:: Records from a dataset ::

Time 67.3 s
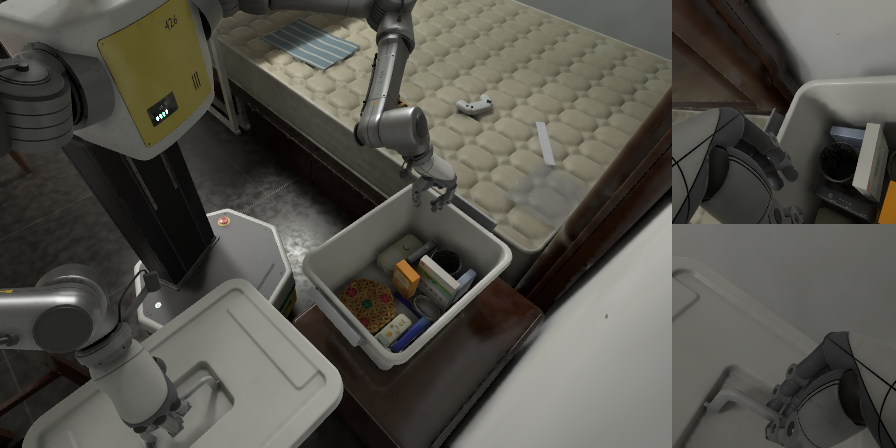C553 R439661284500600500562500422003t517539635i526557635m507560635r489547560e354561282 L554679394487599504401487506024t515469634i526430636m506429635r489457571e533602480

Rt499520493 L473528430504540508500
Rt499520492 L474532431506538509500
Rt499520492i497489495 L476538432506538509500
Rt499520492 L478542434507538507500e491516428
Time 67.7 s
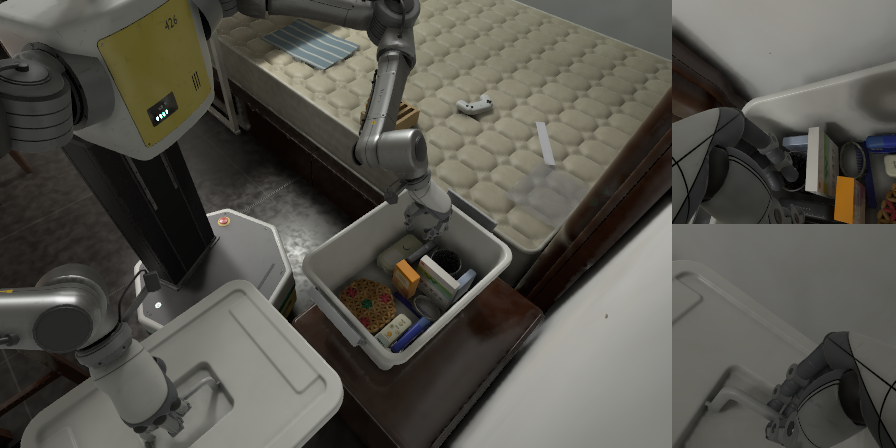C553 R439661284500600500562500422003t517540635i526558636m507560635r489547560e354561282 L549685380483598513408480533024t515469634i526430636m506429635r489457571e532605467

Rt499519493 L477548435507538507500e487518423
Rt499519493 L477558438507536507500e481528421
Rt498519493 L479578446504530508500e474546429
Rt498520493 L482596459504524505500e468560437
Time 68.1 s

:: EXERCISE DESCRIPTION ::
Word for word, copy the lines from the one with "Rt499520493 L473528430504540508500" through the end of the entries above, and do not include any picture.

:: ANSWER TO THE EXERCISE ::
Rt499520493 L473528430504540508500
Rt499520492 L474532431506538509500
Rt499520492i497489495 L476538432506538509500
Rt499520492 L478542434507538507500e491516428
Time 67.7 s
C553 R439661284500600500562500422003t517540635i526558636m507560635r489547560e354561282 L549685380483598513408480533024t515469634i526430636m506429635r489457571e532605467

Rt499519493 L477548435507538507500e487518423
Rt499519493 L477558438507536507500e481528421
Rt498519493 L479578446504530508500e474546429
Rt498520493 L482596459504524505500e468560437
Time 68.1 s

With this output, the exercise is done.